Guyanas, armoniosa convivencia
Las tres Guyanas, inglesa, neerlandesa y francesa, ayer colonias, hoy independientes, con características similares por sus orígenes y condiciones geográficas; podemos agregar los aspectos culturales bien definitorios en cada una de ellas, bien identificadas con sus herencias coloniales mezclados con valores autóctonos interesantes. Situadas al norte del Brasil.
Población predominante negra, también con otras étnicas, originadas en la colonización europea, sin tendencia a la mezcla. Respectivas poblaciones pacíficas y trabajadoras, con diferentes lenguajes y hábitos, arquitectura vernácula, maderable, utilizando recursos abundantes por sus condiciones selváticas predominantes; edificaciones hermosas, poco esbeltas. En medio de las características propias de cada pequeña nación, mantienen cierto denominador común por sus hábitat costero, fronterizo, idiosincrasia y de comunicación.
Numerosas creencias religiosas, con distintas iglesias y cultos, ofreciendo gran convivencia y respeto común. Conviven sus poblaciones, en ambientes atractivos, seguros, diferentes, seguramente únicos.
En los guyaneses de carácter afable y colaborador, podemos encontrar respuestas adecuadas con facilidad en sus respectivos idiomas, además con excelentes traductores. El término Guyana equivale a tierras de muchas aguas, que realmente abundan. Alrededor del treinta por ciento de la población trabaja en los Gobiernos. Obtienen minerales, maderas y productos de la agricultura o la pesca, para consumo propio y de exportación. La mayor población se encuentra en zonas costeras o de numerosos ríos, cercanas a extensas zonas selváticas, que ocupan la mayor parte del territorio.
Por sus condiciones de naciones pequeñas, bondades y características singulares, podríamos percibir, disfrutar plenamente las experiencias de cualquier visita; quizás sea lo mejor, incomparables por lo general, fuera de lo común.
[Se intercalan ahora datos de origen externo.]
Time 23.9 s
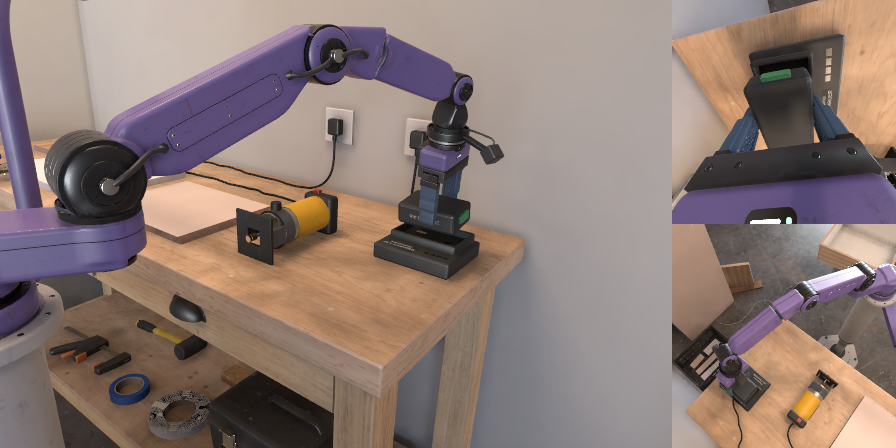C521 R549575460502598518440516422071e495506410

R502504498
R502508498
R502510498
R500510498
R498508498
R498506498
En cada Guyana encontramos verdaderas atracciones turísticas con la naturaleza, un tanto sui géneris, en su música, artes, en la flora y fauna, museos, plazas, catedrales, jardines de distintas especialidades, restaurantes, climas excelentes, que no obtienen mucha propaganda, pero dignas de conocer para estos pueblos llenos de hospitalidad.
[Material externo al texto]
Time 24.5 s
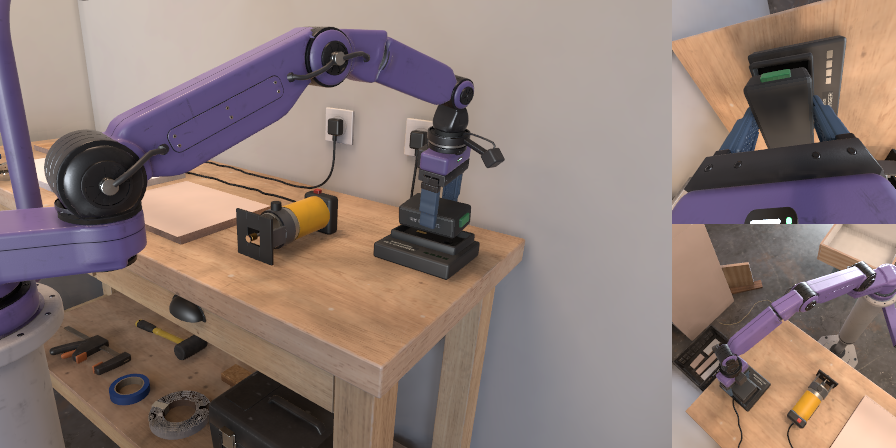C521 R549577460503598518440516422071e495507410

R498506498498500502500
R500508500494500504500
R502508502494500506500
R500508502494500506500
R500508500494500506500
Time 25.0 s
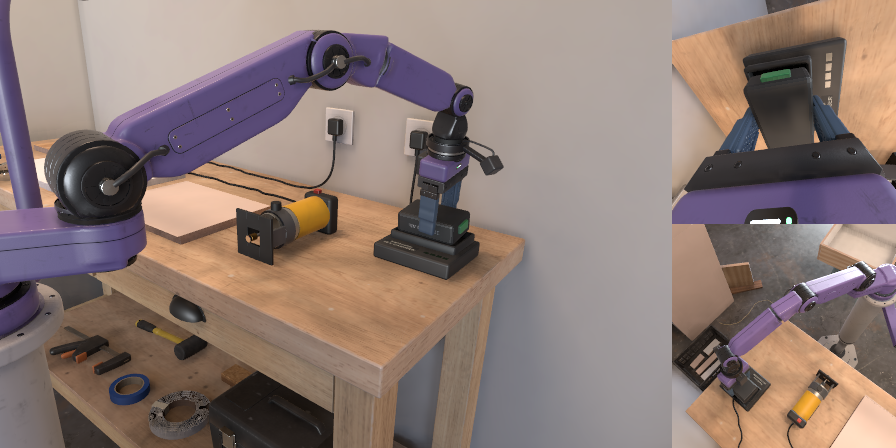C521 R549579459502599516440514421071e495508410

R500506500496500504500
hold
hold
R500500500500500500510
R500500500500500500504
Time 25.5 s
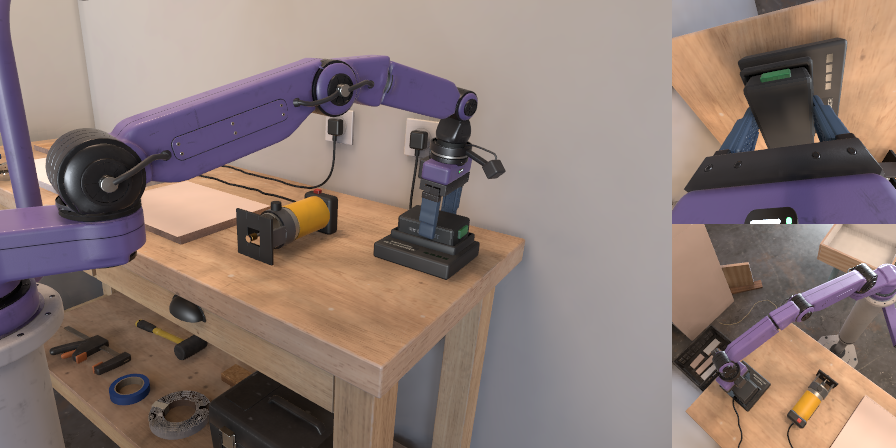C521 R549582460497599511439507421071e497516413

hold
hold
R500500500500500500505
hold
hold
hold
No se trata de un mensaje publicitario, aunque lo parezca, dedicamos este espacio a pueblos y rincones del continente, donde los temas políticos o sociales no están en discusión, y sobre los cuales vale escribir. Quizás no sean paraísos, pero nos complace conocer y describir, aunque de lejos, estas realidades apropiadas para un canto de los clásicos griegos. Tampoco somos amigos de comparaciones domésticas o de otra índole. Basta describir sobre temas interesantes de los cuales poco podemos leer o escuchar referencias nada usuales, incluso soñar.